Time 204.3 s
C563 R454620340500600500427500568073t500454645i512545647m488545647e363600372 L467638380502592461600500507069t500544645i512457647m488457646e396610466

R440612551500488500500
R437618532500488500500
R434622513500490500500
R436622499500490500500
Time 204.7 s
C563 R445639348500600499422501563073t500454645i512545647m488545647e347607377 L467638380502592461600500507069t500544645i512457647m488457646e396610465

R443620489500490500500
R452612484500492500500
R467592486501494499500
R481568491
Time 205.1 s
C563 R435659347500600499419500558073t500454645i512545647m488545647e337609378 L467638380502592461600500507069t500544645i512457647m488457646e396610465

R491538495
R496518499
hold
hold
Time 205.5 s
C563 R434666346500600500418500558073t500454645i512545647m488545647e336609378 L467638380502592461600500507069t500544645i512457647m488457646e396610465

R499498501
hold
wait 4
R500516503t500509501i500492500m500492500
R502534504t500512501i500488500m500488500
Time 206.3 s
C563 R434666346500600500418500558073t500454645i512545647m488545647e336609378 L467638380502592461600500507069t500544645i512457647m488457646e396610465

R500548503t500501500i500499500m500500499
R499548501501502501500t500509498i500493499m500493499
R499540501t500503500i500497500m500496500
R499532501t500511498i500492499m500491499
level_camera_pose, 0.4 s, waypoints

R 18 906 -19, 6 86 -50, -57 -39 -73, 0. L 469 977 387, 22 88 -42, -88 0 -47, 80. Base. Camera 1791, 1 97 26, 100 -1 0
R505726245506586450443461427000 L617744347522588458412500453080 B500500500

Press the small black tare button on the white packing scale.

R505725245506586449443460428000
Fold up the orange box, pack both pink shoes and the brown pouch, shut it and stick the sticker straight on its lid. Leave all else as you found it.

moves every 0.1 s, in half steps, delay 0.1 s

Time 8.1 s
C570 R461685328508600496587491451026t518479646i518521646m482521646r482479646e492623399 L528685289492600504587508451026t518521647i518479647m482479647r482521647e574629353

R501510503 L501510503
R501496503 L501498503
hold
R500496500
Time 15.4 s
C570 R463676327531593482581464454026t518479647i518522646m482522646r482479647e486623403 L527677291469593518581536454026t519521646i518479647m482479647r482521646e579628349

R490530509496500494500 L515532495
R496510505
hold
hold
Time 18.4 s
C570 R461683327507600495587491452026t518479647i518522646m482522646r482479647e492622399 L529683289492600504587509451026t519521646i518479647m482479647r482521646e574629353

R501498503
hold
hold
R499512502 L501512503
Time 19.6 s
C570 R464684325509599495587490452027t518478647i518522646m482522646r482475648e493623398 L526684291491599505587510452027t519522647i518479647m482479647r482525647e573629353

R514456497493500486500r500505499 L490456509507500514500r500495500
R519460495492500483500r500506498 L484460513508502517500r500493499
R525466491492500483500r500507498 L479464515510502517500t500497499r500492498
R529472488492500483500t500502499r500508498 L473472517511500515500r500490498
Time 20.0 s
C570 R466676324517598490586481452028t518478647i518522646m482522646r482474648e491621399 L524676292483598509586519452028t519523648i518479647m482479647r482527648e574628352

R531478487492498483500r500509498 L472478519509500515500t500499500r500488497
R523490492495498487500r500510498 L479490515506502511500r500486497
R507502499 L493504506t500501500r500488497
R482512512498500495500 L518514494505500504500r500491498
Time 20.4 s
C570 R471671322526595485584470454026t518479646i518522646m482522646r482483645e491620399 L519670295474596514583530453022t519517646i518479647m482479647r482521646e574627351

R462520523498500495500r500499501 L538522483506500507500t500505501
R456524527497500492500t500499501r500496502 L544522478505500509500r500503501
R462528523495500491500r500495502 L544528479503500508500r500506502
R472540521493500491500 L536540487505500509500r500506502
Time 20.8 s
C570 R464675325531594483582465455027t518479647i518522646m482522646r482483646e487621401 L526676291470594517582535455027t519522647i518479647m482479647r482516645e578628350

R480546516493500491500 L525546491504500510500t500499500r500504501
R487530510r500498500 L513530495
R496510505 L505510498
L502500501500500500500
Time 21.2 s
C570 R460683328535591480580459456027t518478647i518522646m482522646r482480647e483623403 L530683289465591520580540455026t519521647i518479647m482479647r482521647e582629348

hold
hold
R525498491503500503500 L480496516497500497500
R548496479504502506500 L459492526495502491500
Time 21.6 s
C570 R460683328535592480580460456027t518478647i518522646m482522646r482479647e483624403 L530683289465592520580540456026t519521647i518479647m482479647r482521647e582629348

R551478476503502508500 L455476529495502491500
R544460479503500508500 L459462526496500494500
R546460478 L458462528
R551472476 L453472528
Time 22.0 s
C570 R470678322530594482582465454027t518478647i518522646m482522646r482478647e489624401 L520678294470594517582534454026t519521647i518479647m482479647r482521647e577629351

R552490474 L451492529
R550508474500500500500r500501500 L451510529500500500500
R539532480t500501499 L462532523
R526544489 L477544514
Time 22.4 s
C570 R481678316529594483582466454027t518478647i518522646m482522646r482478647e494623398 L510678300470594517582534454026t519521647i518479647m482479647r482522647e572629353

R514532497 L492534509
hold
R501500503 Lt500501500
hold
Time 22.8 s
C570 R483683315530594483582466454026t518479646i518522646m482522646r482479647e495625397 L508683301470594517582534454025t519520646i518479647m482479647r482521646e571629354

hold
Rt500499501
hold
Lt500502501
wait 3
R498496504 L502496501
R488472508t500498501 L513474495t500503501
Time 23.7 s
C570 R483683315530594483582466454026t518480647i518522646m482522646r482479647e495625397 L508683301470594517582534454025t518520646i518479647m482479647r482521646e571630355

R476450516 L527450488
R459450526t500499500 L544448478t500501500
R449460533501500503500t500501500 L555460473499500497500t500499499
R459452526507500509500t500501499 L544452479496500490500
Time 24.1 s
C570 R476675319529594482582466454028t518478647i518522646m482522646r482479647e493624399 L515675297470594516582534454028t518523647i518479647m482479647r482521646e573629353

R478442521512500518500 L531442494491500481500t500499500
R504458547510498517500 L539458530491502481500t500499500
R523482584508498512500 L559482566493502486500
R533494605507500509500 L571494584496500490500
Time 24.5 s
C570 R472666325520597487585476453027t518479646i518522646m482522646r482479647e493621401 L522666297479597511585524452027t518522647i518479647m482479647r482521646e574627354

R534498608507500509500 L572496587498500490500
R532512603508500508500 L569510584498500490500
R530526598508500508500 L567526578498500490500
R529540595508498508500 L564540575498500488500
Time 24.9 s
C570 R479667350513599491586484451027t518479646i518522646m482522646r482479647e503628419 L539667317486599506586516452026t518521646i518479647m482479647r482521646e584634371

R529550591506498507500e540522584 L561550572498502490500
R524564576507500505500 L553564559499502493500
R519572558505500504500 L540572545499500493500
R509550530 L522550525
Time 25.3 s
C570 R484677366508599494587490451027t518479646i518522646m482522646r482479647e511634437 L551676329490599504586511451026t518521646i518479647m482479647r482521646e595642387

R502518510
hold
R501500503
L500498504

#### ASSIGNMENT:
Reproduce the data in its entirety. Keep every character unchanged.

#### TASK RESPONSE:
Time 204.3 s
C563 R454620340500600500427500568073t500454645i512545647m488545647e363600372 L467638380502592461600500507069t500544645i512457647m488457646e396610466

R440612551500488500500
R437618532500488500500
R434622513500490500500
R436622499500490500500
Time 204.7 s
C563 R445639348500600499422501563073t500454645i512545647m488545647e347607377 L467638380502592461600500507069t500544645i512457647m488457646e396610465

R443620489500490500500
R452612484500492500500
R467592486501494499500
R481568491
Time 205.1 s
C563 R435659347500600499419500558073t500454645i512545647m488545647e337609378 L467638380502592461600500507069t500544645i512457647m488457646e396610465

R491538495
R496518499
hold
hold
Time 205.5 s
C563 R434666346500600500418500558073t500454645i512545647m488545647e336609378 L467638380502592461600500507069t500544645i512457647m488457646e396610465

R499498501
hold
wait 4
R500516503t500509501i500492500m500492500
R502534504t500512501i500488500m500488500
Time 206.3 s
C563 R434666346500600500418500558073t500454645i512545647m488545647e336609378 L467638380502592461600500507069t500544645i512457647m488457646e396610465

R500548503t500501500i500499500m500500499
R499548501501502501500t500509498i500493499m500493499
R499540501t500503500i500497500m500496500
R499532501t500511498i500492499m500491499
level_camera_pose, 0.4 s, waypoints

R 18 906 -19, 6 86 -50, -57 -39 -73, 0. L 469 977 387, 22 88 -42, -88 0 -47, 80. Base. Camera 1791, 1 97 26, 100 -1 0
R505726245506586450443461427000 L617744347522588458412500453080 B500500500

Press the small black tare button on the white packing scale.

R505725245506586449443460428000
Fold up the orange box, pack both pink shoes and the brown pouch, shut it and stick the sticker straight on its lid. Leave all else as you found it.

moves every 0.1 s, in half steps, delay 0.1 s

Time 8.1 s
C570 R461685328508600496587491451026t518479646i518521646m482521646r482479646e492623399 L528685289492600504587508451026t518521647i518479647m482479647r482521647e574629353

R501510503 L501510503
R501496503 L501498503
hold
R500496500
Time 15.4 s
C570 R463676327531593482581464454026t518479647i518522646m482522646r482479647e486623403 L527677291469593518581536454026t519521646i518479647m482479647r482521646e579628349

R490530509496500494500 L515532495
R496510505
hold
hold
Time 18.4 s
C570 R461683327507600495587491452026t518479647i518522646m482522646r482479647e492622399 L529683289492600504587509451026t519521646i518479647m482479647r482521646e574629353

R501498503
hold
hold
R499512502 L501512503
Time 19.6 s
C570 R464684325509599495587490452027t518478647i518522646m482522646r482475648e493623398 L526684291491599505587510452027t519522647i518479647m482479647r482525647e573629353

R514456497493500486500r500505499 L490456509507500514500r500495500
R519460495492500483500r500506498 L484460513508502517500r500493499
R525466491492500483500r500507498 L479464515510502517500t500497499r500492498
R529472488492500483500t500502499r500508498 L473472517511500515500r500490498
Time 20.0 s
C570 R466676324517598490586481452028t518478647i518522646m482522646r482474648e491621399 L524676292483598509586519452028t519523648i518479647m482479647r482527648e574628352

R531478487492498483500r500509498 L472478519509500515500t500499500r500488497
R523490492495498487500r500510498 L479490515506502511500r500486497
R507502499 L493504506t500501500r500488497
R482512512498500495500 L518514494505500504500r500491498
Time 20.4 s
C570 R471671322526595485584470454026t518479646i518522646m482522646r482483645e491620399 L519670295474596514583530453022t519517646i518479647m482479647r482521646e574627351

R462520523498500495500r500499501 L538522483506500507500t500505501
R456524527497500492500t500499501r500496502 L544522478505500509500r500503501
R462528523495500491500r500495502 L544528479503500508500r500506502
R472540521493500491500 L536540487505500509500r500506502
Time 20.8 s
C570 R464675325531594483582465455027t518479647i518522646m482522646r482483646e487621401 L526676291470594517582535455027t519522647i518479647m482479647r482516645e578628350

R480546516493500491500 L525546491504500510500t500499500r500504501
R487530510r500498500 L513530495
R496510505 L505510498
L502500501500500500500
Time 21.2 s
C570 R460683328535591480580459456027t518478647i518522646m482522646r482480647e483623403 L530683289465591520580540455026t519521647i518479647m482479647r482521647e582629348

hold
hold
R525498491503500503500 L480496516497500497500
R548496479504502506500 L459492526495502491500
Time 21.6 s
C570 R460683328535592480580460456027t518478647i518522646m482522646r482479647e483624403 L530683289465592520580540456026t519521647i518479647m482479647r482521647e582629348

R551478476503502508500 L455476529495502491500
R544460479503500508500 L459462526496500494500
R546460478 L458462528
R551472476 L453472528
Time 22.0 s
C570 R470678322530594482582465454027t518478647i518522646m482522646r482478647e489624401 L520678294470594517582534454026t519521647i518479647m482479647r482521647e577629351

R552490474 L451492529
R550508474500500500500r500501500 L451510529500500500500
R539532480t500501499 L462532523
R526544489 L477544514
Time 22.4 s
C570 R481678316529594483582466454027t518478647i518522646m482522646r482478647e494623398 L510678300470594517582534454026t519521647i518479647m482479647r482522647e572629353

R514532497 L492534509
hold
R501500503 Lt500501500
hold
Time 22.8 s
C570 R483683315530594483582466454026t518479646i518522646m482522646r482479647e495625397 L508683301470594517582534454025t519520646i518479647m482479647r482521646e571629354

hold
Rt500499501
hold
Lt500502501
wait 3
R498496504 L502496501
R488472508t500498501 L513474495t500503501
Time 23.7 s
C570 R483683315530594483582466454026t518480647i518522646m482522646r482479647e495625397 L508683301470594517582534454025t518520646i518479647m482479647r482521646e571630355

R476450516 L527450488
R459450526t500499500 L544448478t500501500
R449460533501500503500t500501500 L555460473499500497500t500499499
R459452526507500509500t500501499 L544452479496500490500
Time 24.1 s
C570 R476675319529594482582466454028t518478647i518522646m482522646r482479647e493624399 L515675297470594516582534454028t518523647i518479647m482479647r482521646e573629353

R478442521512500518500 L531442494491500481500t500499500
R504458547510498517500 L539458530491502481500t500499500
R523482584508498512500 L559482566493502486500
R533494605507500509500 L571494584496500490500
Time 24.5 s
C570 R472666325520597487585476453027t518479646i518522646m482522646r482479647e493621401 L522666297479597511585524452027t518522647i518479647m482479647r482521646e574627354

R534498608507500509500 L572496587498500490500
R532512603508500508500 L569510584498500490500
R530526598508500508500 L567526578498500490500
R529540595508498508500 L564540575498500488500
Time 24.9 s
C570 R479667350513599491586484451027t518479646i518522646m482522646r482479647e503628419 L539667317486599506586516452026t518521646i518479647m482479647r482521646e584634371

R529550591506498507500e540522584 L561550572498502490500
R524564576507500505500 L553564559499502493500
R519572558505500504500 L540572545499500493500
R509550530 L522550525
Time 25.3 s
C570 R484677366508599494587490451027t518479646i518522646m482522646r482479647e511634437 L551676329490599504586511451026t518521646i518479647m482479647r482521646e595642387

R502518510
hold
R501500503
L500498504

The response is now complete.